1 - Worth 3X to conference inventory Clemson, Florida State, ND

2 - Worth 1.5X to conference inventory Miami, UNC, VT, GT, Louisville

3 - Pays for themselves NC State, Syracuse, Pitt

4 - Slight drain perhaps .75X Virginia, Wake Forest, BC

5 - Huge drain zero value Duke

I think the fastest way for the ACC to get to $40-42 million per school is to have Duke, UVa, WF, and BC stop playing conference football. That would leave Syracuse, Pitt, VT, UNC, NC State, Clemson, Louisville, GT, FSU, and Miami and the conferences football programs. The other four could opt out of the image or employment payments that are down the road in football and perhaps partner with Army and Navy to account for 5 games.

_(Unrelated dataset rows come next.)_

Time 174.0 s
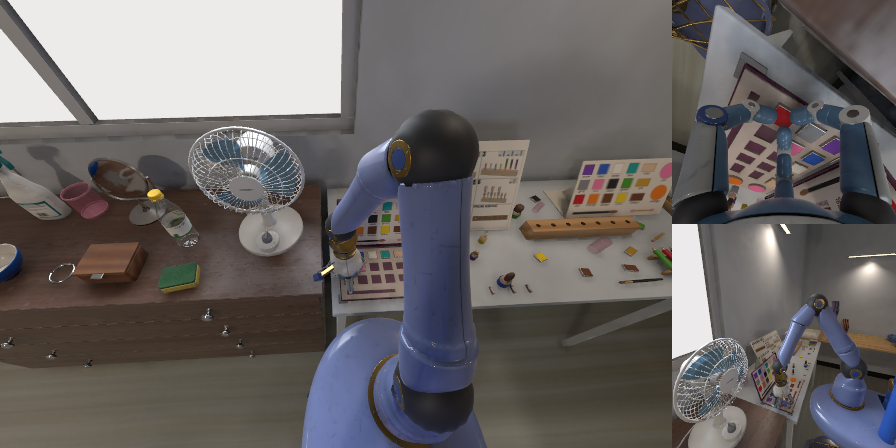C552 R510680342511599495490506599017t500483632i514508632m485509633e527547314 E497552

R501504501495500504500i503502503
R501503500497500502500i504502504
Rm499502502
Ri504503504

WF and NC State and Duke/UVa and UNC will still play - just not for conference standings. Finding who wants to drop back on football is the key thing I think.

Perhaps the ACC should institute minimum spending and attendance numbers for football. No full football member shall average less than 30,000 fans - else they have to drop to non-football status. Eventually raise that to 40,000.

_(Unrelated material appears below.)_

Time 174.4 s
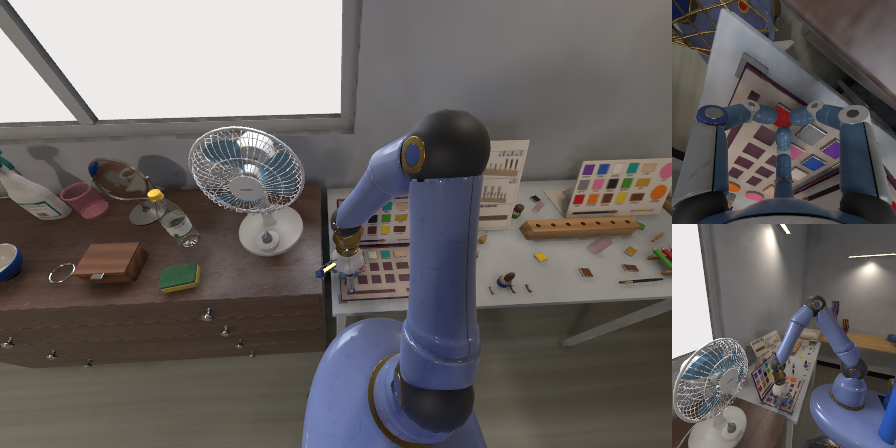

https://accfootballrx.blogspot.com/2020/...nimum.html

What Duke spends on Football is irrelevant. How many sit in the stands is irrelevant.

Within the cozy confines of the greater Research Triangle area there are only 2,000,000 people with an easy in and out drive time to a sporting event. NC State has about 420,000 football seats to sell and about 360,000 basketball tickets to sell. Carolina has 300,000 football tickets and 400,000 basketball tickets to sell. Duke sells about 165,000 basketball tickets and has 250,000 football tickets to sell. (Remember Duke and UNC tend to play just 6 home games a year). That nearly a million football tickets for sale and over 900,000 basketball tickets to sell.

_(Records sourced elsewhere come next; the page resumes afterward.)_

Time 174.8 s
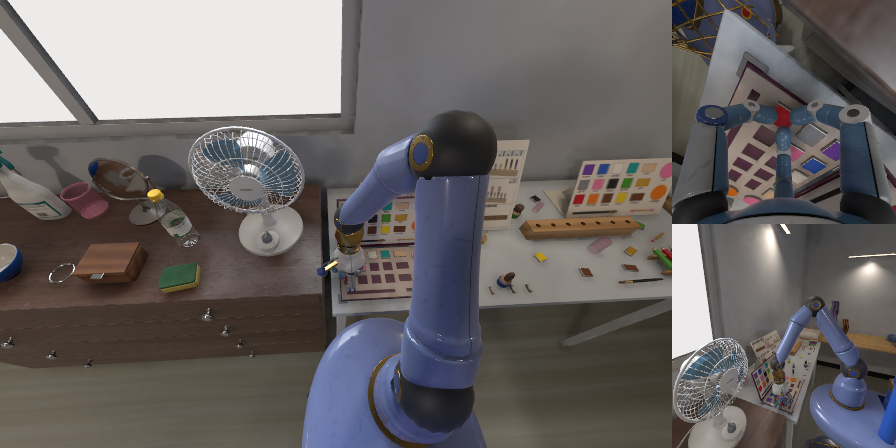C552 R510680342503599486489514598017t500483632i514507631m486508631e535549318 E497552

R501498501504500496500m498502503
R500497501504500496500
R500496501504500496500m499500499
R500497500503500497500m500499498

The Carolina Hurricanes have 800,000 hockey tickets to sell in the same metro.

It doesn't matter how good Duke football is, it CAN NOT draw an average of 12-15K fans over an above it's undergraduate student base which is 6800 students.

At an NC State football game most fans arrive 2-3 hours early for a tailgate that many times is more important to them than the actual game (you will see this effect at the start of the 3rd quarter). Tailgating is not so much thing at UNC as are the pre-game buffet and cocktail hours - again many fans go to see their friends that sit in seats near them. At Duke only basketball matters to their ego and the reason they keep Cameron Indoor is because they know that actual demand for season tickets is probably no more than 12K versus the 7500 they actually sell.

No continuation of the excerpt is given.